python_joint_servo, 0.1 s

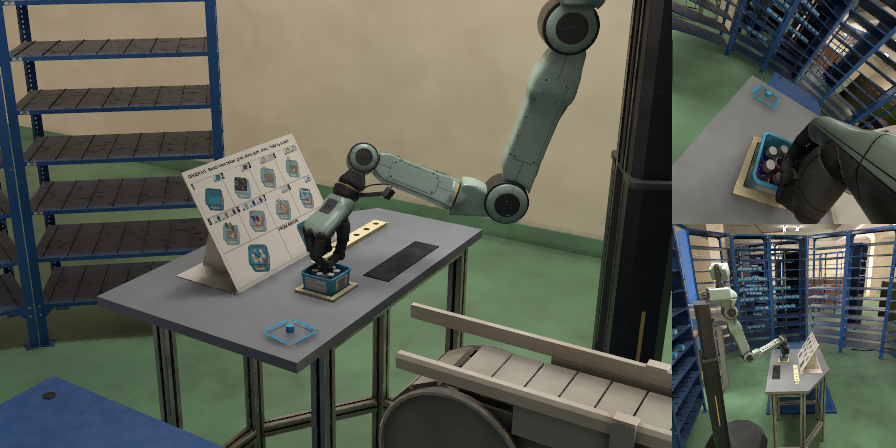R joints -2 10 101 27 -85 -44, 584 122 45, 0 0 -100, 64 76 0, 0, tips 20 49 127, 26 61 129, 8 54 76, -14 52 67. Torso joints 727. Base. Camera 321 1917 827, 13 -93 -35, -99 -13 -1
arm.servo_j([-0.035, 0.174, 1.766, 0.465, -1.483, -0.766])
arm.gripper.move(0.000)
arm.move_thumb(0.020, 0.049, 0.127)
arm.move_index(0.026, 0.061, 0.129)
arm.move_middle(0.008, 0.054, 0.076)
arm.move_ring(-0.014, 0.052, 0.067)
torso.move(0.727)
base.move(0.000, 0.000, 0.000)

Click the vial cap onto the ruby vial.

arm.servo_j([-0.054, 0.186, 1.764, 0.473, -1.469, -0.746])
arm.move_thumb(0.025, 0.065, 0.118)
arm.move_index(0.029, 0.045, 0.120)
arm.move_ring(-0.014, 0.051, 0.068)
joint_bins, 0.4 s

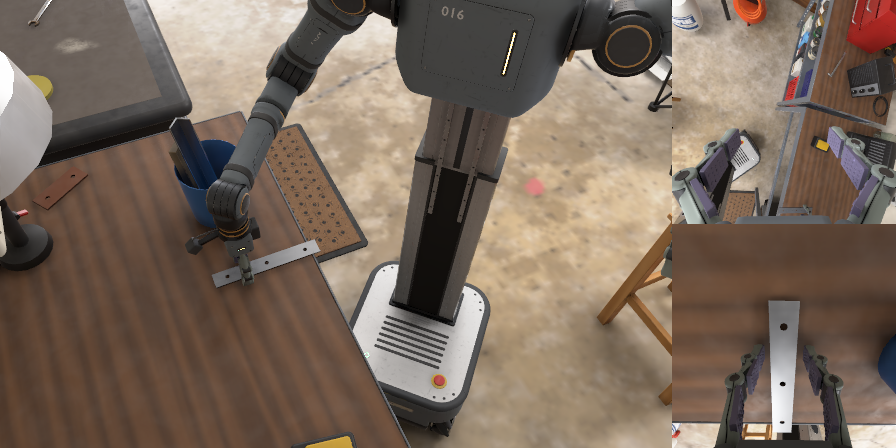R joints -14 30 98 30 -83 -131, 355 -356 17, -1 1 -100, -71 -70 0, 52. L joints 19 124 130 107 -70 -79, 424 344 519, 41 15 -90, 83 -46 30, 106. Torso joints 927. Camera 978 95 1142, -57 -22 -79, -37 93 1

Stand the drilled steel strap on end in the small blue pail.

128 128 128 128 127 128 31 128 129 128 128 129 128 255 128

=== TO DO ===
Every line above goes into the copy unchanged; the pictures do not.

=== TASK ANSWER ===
python_joint_servo, 0.1 s

R joints -2 10 101 27 -85 -44, 584 122 45, 0 0 -100, 64 76 0, 0, tips 20 49 127, 26 61 129, 8 54 76, -14 52 67. Torso joints 727. Base. Camera 321 1917 827, 13 -93 -35, -99 -13 -1
arm.servo_j([-0.035, 0.174, 1.766, 0.465, -1.483, -0.766])
arm.gripper.move(0.000)
arm.move_thumb(0.020, 0.049, 0.127)
arm.move_index(0.026, 0.061, 0.129)
arm.move_middle(0.008, 0.054, 0.076)
arm.move_ring(-0.014, 0.052, 0.067)
torso.move(0.727)
base.move(0.000, 0.000, 0.000)

Click the vial cap onto the ruby vial.

arm.servo_j([-0.054, 0.186, 1.764, 0.473, -1.469, -0.746])
arm.move_thumb(0.025, 0.065, 0.118)
arm.move_index(0.029, 0.045, 0.120)
arm.move_ring(-0.014, 0.051, 0.068)
joint_bins, 0.4 s

R joints -14 30 98 30 -83 -131, 355 -356 17, -1 1 -100, -71 -70 0, 52. L joints 19 124 130 107 -70 -79, 424 344 519, 41 15 -90, 83 -46 30, 106. Torso joints 927. Camera 978 95 1142, -57 -22 -79, -37 93 1

Stand the drilled steel strap on end in the small blue pail.

128 128 128 128 127 128 31 128 129 128 128 129 128 255 128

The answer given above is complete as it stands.